The Trump administration said Friday that people in the United States on temporary visas who want green cards must return to their home countries to apply through consular processing, a sharp change that could affect students, temporary workers and tourists already living here lawfully.
U.S. Citizenship and Immigration Services spokesperson Zach Kahler said the policy applies to non-immigrant visa holders and is meant to keep a visit from becoming the first step in a Green Card process. He said, “From now on, an alien who is in the U.S. temporarily and wants a Green Card must return to their home country to apply, except in extraordinary circumstances.”
Kahler said the agency’s view is that “our system is designed for them to leave when their visit is over” and that letting them stay and apply from inside the country should not be the norm.
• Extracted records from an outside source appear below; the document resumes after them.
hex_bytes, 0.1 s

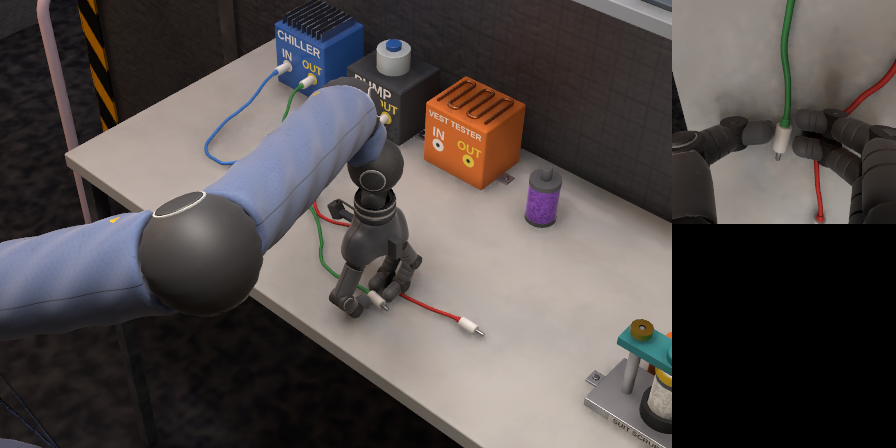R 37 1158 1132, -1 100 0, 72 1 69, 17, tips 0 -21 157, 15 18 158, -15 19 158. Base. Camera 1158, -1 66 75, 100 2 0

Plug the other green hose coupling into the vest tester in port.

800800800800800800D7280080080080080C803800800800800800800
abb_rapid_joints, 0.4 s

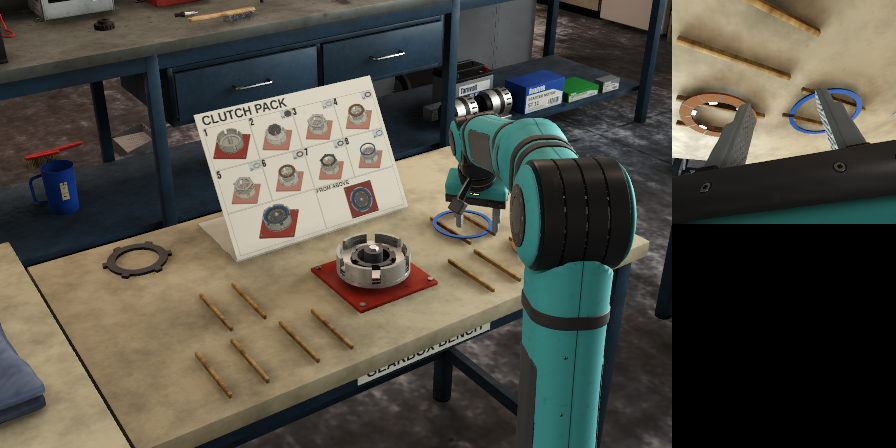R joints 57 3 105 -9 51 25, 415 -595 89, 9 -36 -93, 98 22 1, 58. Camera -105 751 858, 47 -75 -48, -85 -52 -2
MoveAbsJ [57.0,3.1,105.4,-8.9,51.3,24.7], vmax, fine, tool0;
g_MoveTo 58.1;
He said returning applicants to their home countries lowers the chance that people denied residency will disappear into the country illegally, and that following the law shifts most of these cases to State Department consular offices abroad. It also frees USCIS resources for other work, including visas for victims of violent crime and human trafficking, naturalization applications and other priorities.
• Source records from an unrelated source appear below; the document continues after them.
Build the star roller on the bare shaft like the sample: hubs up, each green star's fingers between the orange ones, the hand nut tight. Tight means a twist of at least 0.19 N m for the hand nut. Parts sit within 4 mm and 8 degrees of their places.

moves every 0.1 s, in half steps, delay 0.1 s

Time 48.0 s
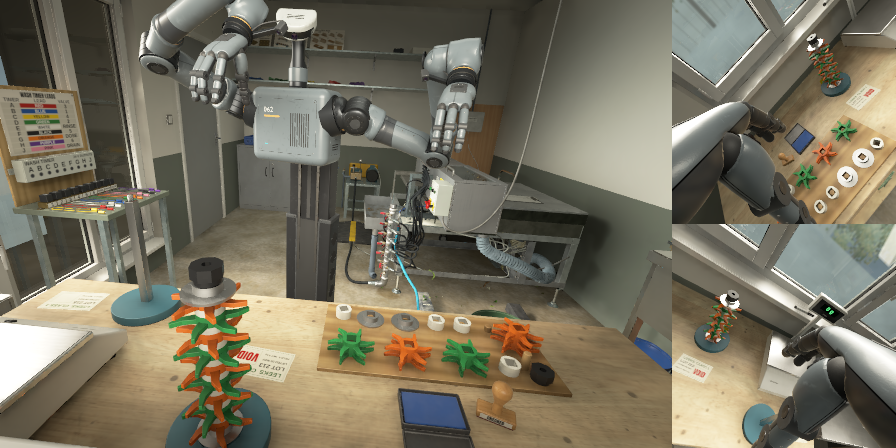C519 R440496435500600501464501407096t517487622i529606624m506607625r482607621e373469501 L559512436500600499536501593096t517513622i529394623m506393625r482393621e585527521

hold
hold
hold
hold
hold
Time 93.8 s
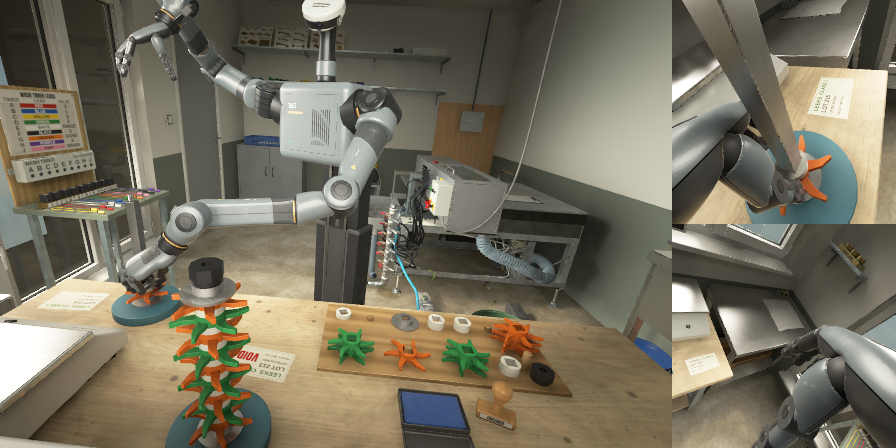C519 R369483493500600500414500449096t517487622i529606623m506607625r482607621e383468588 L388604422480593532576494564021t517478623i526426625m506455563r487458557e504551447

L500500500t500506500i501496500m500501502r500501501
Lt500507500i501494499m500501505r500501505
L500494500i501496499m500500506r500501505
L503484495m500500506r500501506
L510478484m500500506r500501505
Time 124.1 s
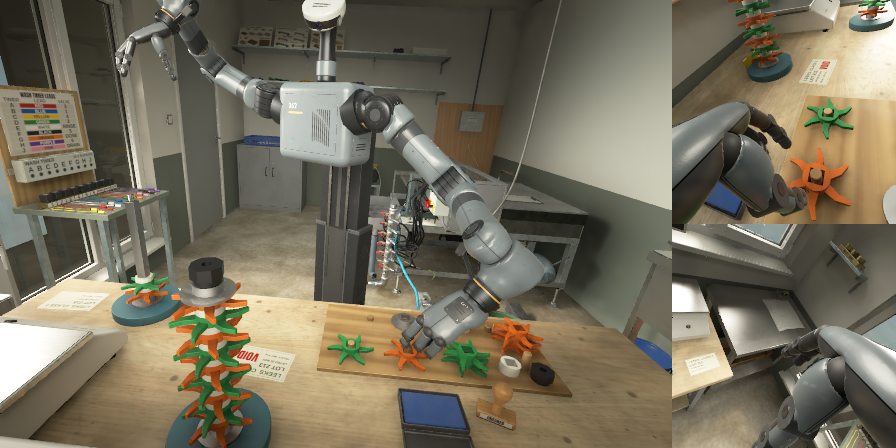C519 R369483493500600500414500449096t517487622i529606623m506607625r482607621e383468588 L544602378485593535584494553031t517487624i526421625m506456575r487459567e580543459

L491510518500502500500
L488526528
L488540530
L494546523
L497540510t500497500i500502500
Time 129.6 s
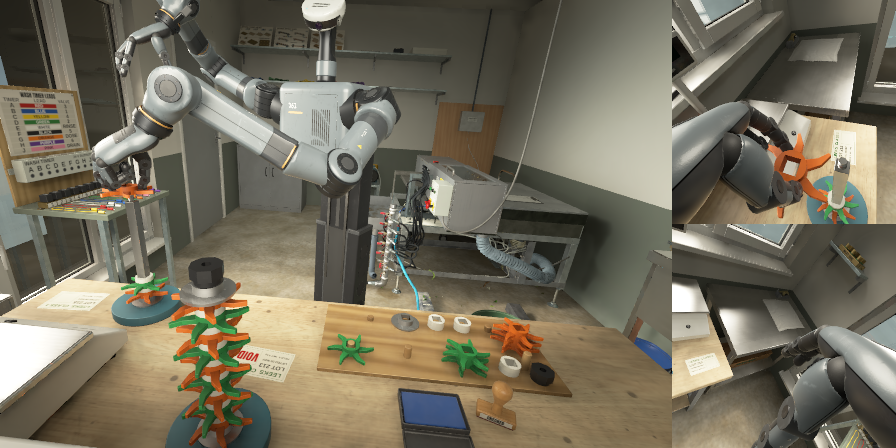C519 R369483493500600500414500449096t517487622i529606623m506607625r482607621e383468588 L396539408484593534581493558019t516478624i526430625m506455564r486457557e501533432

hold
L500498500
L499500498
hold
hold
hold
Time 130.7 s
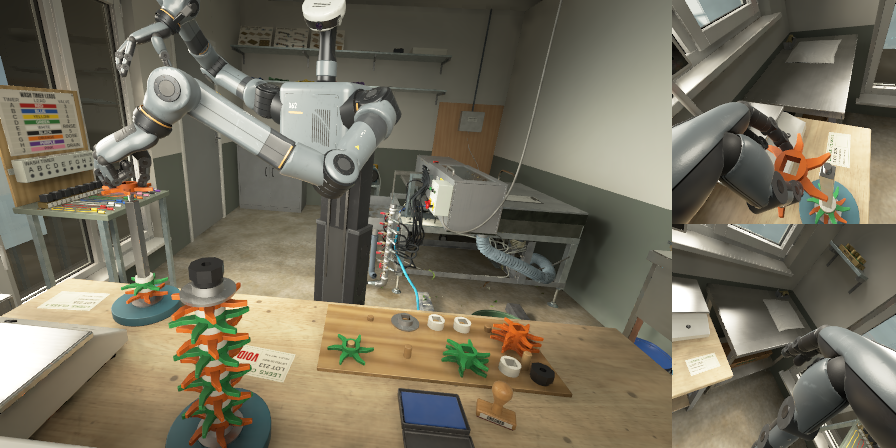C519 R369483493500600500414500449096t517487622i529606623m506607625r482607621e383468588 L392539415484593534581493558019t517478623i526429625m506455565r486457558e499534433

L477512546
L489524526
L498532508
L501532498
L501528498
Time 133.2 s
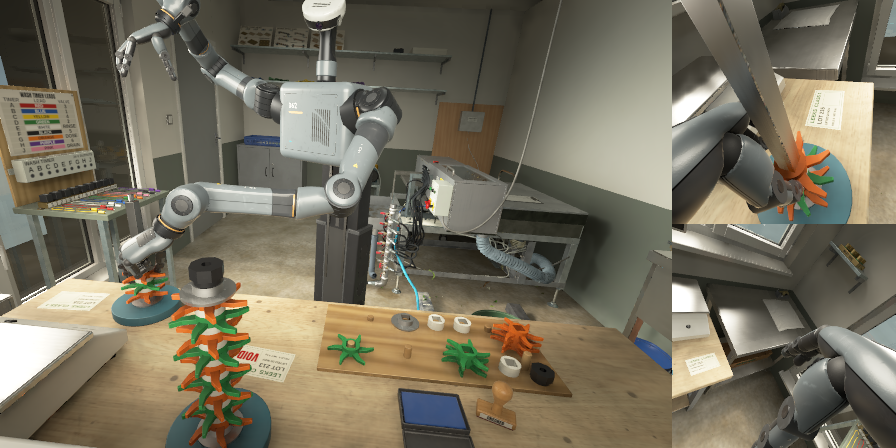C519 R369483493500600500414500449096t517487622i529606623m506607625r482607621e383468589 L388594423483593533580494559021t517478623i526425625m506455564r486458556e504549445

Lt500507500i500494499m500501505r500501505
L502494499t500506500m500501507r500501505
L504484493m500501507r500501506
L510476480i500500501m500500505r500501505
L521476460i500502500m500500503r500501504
The change lands with real force because, in a typical year, about 1 million people apply for green cards, according to former USCIS official Doug Rand, and half of those applicants apply from inside the United States to change their status while they are living here. Rand said, “The purpose of this policy is exclusion.” He added, “Remember that Trump has banned people from over 100 countries from returning to the U.S., so forcing them to go abroad for consular processing is no pathway at all.”
For years, the existing practice allowed non-citizens who entered the United States lawfully and later qualified for lawful permanent resident status to adjust status without leaving the country. World Relief said the new approach largely ends that longstanding practice. The group called the change “cruel” and “anti-family,” while president and CEO Myal Greene said, “This policy, impacting individuals who meet the legal requirements for a green card, will force apart husbands from wives and children from their parents.”
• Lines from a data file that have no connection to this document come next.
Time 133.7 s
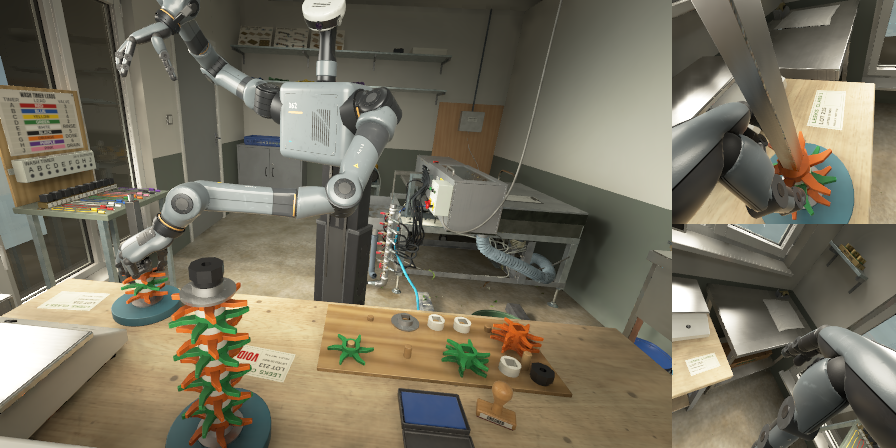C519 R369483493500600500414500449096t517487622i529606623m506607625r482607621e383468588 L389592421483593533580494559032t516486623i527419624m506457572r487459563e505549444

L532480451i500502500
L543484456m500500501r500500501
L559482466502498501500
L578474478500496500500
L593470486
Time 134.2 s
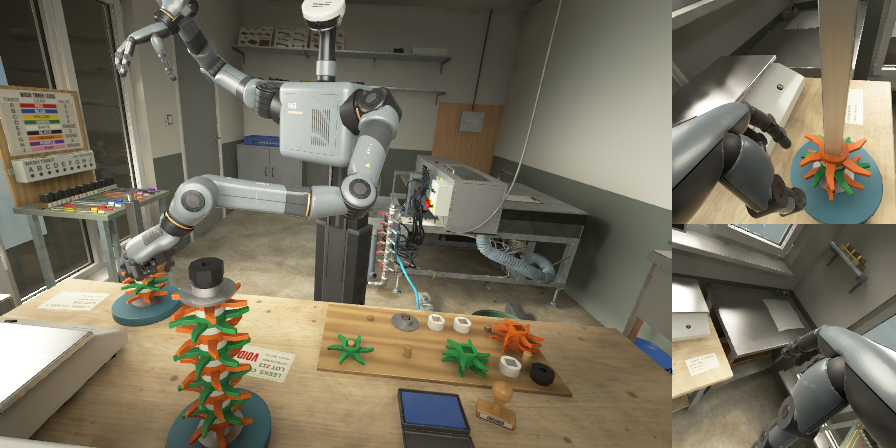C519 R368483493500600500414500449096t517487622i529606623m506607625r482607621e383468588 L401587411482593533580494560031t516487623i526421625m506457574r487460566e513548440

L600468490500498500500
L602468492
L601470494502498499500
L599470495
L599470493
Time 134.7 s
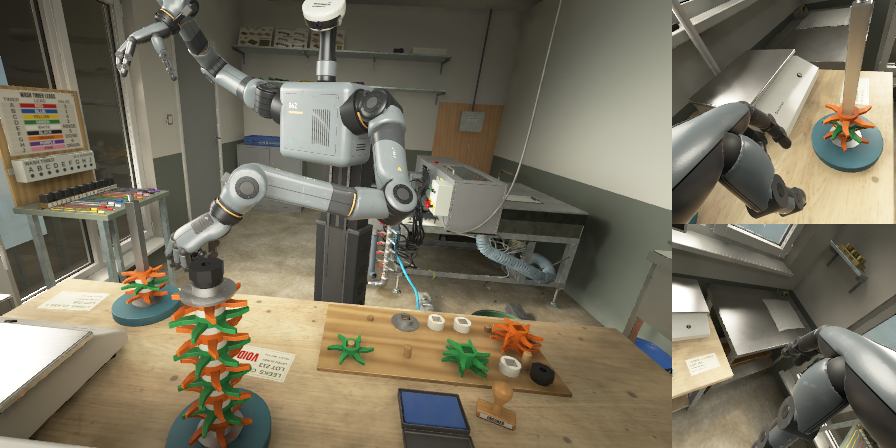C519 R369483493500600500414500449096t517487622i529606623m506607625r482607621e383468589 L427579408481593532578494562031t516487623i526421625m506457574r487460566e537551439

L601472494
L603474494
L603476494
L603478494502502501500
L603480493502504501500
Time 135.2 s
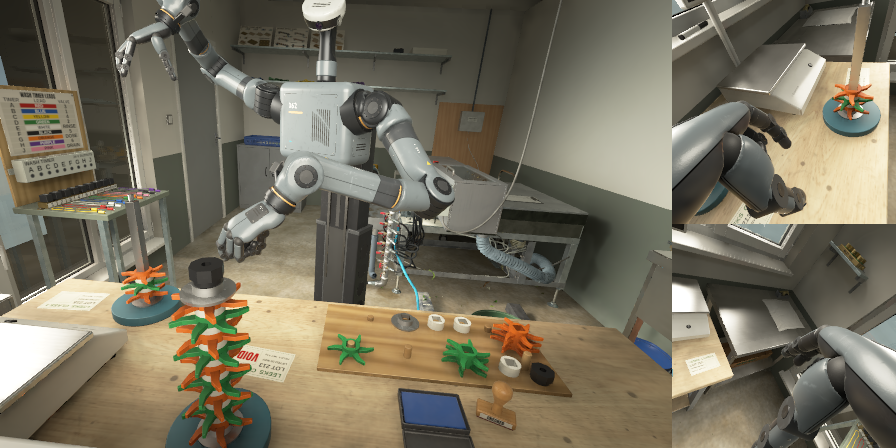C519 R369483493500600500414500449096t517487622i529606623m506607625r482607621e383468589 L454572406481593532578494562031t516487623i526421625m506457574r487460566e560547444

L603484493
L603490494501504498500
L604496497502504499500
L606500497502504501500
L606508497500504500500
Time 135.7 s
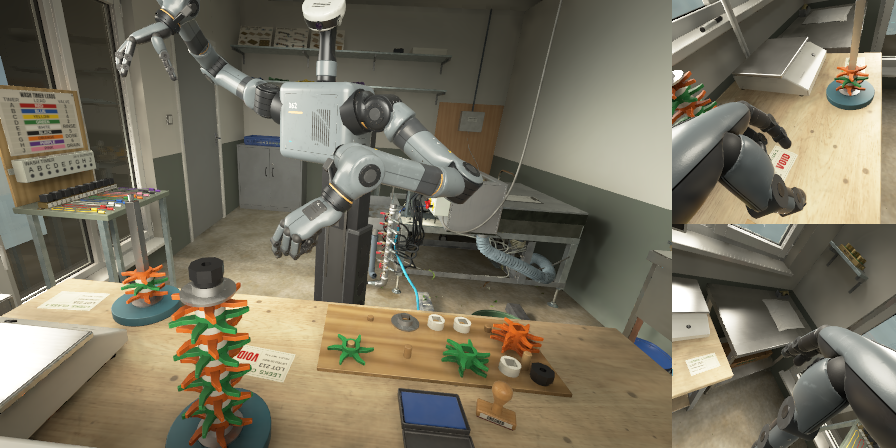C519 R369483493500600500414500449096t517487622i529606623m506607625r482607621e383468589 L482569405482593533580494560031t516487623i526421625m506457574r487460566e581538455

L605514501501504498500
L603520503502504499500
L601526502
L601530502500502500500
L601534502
Greene also said, “There’s simply no compelling reason for this cruel, anti-family policy change, and I hope and pray it will be reversed, whether by administrative reconsideration, congressional action or the courts.” The administration, meanwhile, framed the move as a way to “make our system fairer and more efficient,” shifting most applications to U.S. consular offices abroad and reserving domestic resources for other cases.
The fight now turns on how broadly the new approach will be applied and how many would-be immigrants will be pushed out of the country to finish a process they had expected to complete from within it.